In a sane country, this would not even be an issue, but given today’s environment, it’s a contentious one.

The Federal government doesn’t seem to be too concerned about illegal voting:

From October 2002 to September 2005, the Justice Department indicted 40 voters for registration fraud or illegal voting, 21 of whom were noncitizens, according to department records.

That’s all? What a joke!

But the states are taking up the slack. In the state of Missouri (where I resided for several years) there’s a proposed constitutional amendment “to enable election officials to require proof of citizenship from anyone registering to vote.” That sounds eminently reasonable to me, and should be to anyone without some kind of subversive agenda.

The Times explains that:

The measure would allow far more rigorous demands than the voter ID requirement recently upheld by the Supreme Court, in which voters had to prove their identity with a government-issued card. Sponsors of the amendment — which requires the approval of voters to go into effect, possibly in an August referendum — say it is part of an effort to prevent illegal immigrants from affecting the political process.

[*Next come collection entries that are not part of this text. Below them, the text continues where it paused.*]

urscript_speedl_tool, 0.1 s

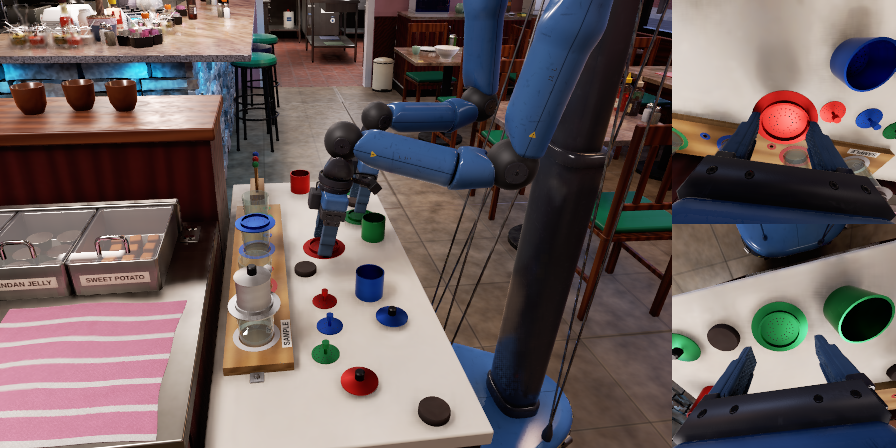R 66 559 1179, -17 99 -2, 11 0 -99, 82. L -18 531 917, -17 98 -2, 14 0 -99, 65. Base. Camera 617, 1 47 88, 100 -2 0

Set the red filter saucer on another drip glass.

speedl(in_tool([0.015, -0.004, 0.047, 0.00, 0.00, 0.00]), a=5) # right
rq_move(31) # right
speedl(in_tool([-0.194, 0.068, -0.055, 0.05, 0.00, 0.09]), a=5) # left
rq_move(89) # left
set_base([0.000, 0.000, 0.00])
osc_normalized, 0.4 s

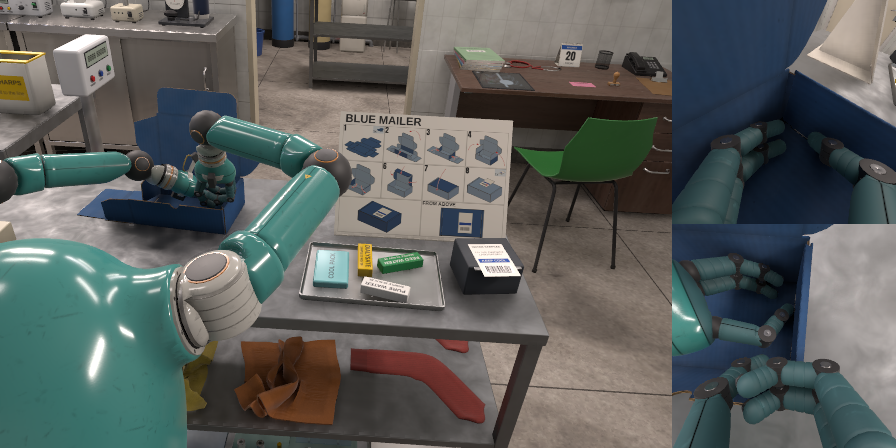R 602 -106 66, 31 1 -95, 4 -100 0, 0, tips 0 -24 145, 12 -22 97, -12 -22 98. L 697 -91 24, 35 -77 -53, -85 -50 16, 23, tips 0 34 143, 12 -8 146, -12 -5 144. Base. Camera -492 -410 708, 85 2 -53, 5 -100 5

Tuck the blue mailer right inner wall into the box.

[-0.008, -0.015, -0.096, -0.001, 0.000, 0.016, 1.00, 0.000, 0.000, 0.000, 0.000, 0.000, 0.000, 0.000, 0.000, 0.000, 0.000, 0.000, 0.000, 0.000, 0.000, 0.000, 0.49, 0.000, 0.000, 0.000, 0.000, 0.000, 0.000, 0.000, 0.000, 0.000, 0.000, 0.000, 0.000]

The article reports that other states are mulling similar measures, but the Missouri proposal could possibly be enacted before this year’s election.

Currently, you only have to prove you are a citizen to register in one state!

In Arizona, the only state that requires proof of citizenship to register to vote, more than 38,000 voter registration applications have been thrown out since the state adopted its measure in 2004. That number was included in election data obtained through a lawsuit filed by voting rights advocates and provided to The New York Times. More than 70 percent of those registrations came from people who stated under oath that they were born in the United States, the data showed.

What ? You mean non-citizens breaking the law actually lied about it? Horrors!

As for actually proving identity when voting, half of the states require that:

Already, 25 states, including Missouri, require some form of identification at the polls. Seven of those states require or can request photo ID. More states may soon decide to require photo ID now that the Supreme Court has upheld the practice. Democrats have already criticized these requirements as implicitly intended to keep lower-income voters from the polls, and are likely to fight even more fiercely now that the requirements are expanding to include immigration status.

As I reported in a VDARE.COM article several years ago, here in Mexico they have a free government-issued voter ID card. When the voter shows up at the polls, his ID card photo is checked against that of a book that contains the photo of every voter in the precinct.

Meanwhile, back in Missouri:

The Missouri secretary of state, Robin Carnahan, a Democrat who opposes the measure, estimated that it could disenfranchise up to 240,000 registered voters who would be unable to prove their citizenship.

Well, if they really are citizens, there ought to be a way to prove it.

And here’s somebody who doesn’t think it’s a hardship:

Thor Hearne, a lawyer from Missouri who has been a strong advocate for voter ID laws, cited a California congressional race in 1996 in which a Republican, Bob Dornan, was narrowly defeated. Mr. Dornan contested the results, claiming that illegal immigrants had voted.

After a 14-month investigation by state, county and federal officials, a panel concluded that up to 624 noncitizens may have registered to vote. The report came to no firm determination of whether any of those people had actually voted.

Mr. Hearne said the requirement would not pose a significant hardship on voters.

“There were a lot of the same alarmist charges regarding Indiana voter ID law and how it would disenfranchise so many people,” Mr. Hearne said, “and those allegations were not accepted by the Supreme Court.”

And I like this part:

(Hearne) added that if states actively provided a free form of identification proving citizenship, the number of people who would be disenfranchised would be very low.

Right on! And, that’s exactly what they do in Mexico ! Why can’t they do it in the United States?